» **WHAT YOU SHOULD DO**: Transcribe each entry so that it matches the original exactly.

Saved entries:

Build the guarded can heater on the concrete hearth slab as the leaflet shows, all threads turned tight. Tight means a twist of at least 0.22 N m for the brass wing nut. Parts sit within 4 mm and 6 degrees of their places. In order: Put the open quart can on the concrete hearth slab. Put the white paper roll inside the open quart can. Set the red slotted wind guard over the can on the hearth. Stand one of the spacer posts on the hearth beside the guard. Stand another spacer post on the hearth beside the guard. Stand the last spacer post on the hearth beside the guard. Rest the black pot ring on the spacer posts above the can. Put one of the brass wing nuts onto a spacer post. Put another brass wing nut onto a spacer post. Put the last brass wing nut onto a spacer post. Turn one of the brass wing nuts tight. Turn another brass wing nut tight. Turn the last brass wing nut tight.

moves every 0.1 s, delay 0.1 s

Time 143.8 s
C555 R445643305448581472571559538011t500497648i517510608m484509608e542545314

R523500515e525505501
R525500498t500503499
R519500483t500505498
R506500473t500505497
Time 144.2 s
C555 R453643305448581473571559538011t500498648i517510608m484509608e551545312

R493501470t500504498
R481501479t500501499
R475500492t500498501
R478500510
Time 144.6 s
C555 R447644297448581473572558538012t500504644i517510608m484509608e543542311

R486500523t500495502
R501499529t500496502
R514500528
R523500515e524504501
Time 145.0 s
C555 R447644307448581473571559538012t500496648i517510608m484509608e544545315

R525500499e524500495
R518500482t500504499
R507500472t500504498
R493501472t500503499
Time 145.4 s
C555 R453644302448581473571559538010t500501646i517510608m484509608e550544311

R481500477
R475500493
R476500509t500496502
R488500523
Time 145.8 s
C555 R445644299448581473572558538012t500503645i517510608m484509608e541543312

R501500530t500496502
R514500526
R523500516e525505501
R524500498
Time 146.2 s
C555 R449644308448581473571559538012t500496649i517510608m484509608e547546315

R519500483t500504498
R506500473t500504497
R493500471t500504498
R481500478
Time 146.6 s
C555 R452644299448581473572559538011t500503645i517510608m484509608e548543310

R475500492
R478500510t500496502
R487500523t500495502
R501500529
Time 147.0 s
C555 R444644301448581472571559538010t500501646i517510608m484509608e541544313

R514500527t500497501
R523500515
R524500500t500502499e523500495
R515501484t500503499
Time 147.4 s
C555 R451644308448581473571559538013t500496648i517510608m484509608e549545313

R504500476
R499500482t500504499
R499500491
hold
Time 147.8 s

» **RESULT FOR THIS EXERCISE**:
Build the guarded can heater on the concrete hearth slab as the leaflet shows, all threads turned tight. Tight means a twist of at least 0.22 N m for the brass wing nut. Parts sit within 4 mm and 6 degrees of their places. In order: Put the open quart can on the concrete hearth slab. Put the white paper roll inside the open quart can. Set the red slotted wind guard over the can on the hearth. Stand one of the spacer posts on the hearth beside the guard. Stand another spacer post on the hearth beside the guard. Stand the last spacer post on the hearth beside the guard. Rest the black pot ring on the spacer posts above the can. Put one of the brass wing nuts onto a spacer post. Put another brass wing nut onto a spacer post. Put the last brass wing nut onto a spacer post. Turn one of the brass wing nuts tight. Turn another brass wing nut tight. Turn the last brass wing nut tight.

moves every 0.1 s, delay 0.1 s

Time 143.8 s
C555 R445643305448581472571559538011t500497648i517510608m484509608e542545314

R523500515e525505501
R525500498t500503499
R519500483t500505498
R506500473t500505497
Time 144.2 s
C555 R453643305448581473571559538011t500498648i517510608m484509608e551545312

R493501470t500504498
R481501479t500501499
R475500492t500498501
R478500510
Time 144.6 s
C555 R447644297448581473572558538012t500504644i517510608m484509608e543542311

R486500523t500495502
R501499529t500496502
R514500528
R523500515e524504501
Time 145.0 s
C555 R447644307448581473571559538012t500496648i517510608m484509608e544545315

R525500499e524500495
R518500482t500504499
R507500472t500504498
R493501472t500503499
Time 145.4 s
C555 R453644302448581473571559538010t500501646i517510608m484509608e550544311

R481500477
R475500493
R476500509t500496502
R488500523
Time 145.8 s
C555 R445644299448581473572558538012t500503645i517510608m484509608e541543312

R501500530t500496502
R514500526
R523500516e525505501
R524500498
Time 146.2 s
C555 R449644308448581473571559538012t500496649i517510608m484509608e547546315

R519500483t500504498
R506500473t500504497
R493500471t500504498
R481500478
Time 146.6 s
C555 R452644299448581473572559538011t500503645i517510608m484509608e548543310

R475500492
R478500510t500496502
R487500523t500495502
R501500529
Time 147.0 s
C555 R444644301448581472571559538010t500501646i517510608m484509608e541544313

R514500527t500497501
R523500515
R524500500t500502499e523500495
R515501484t500503499
Time 147.4 s
C555 R451644308448581473571559538013t500496648i517510608m484509608e549545313

R504500476
R499500482t500504499
R499500491
hold
Time 147.8 s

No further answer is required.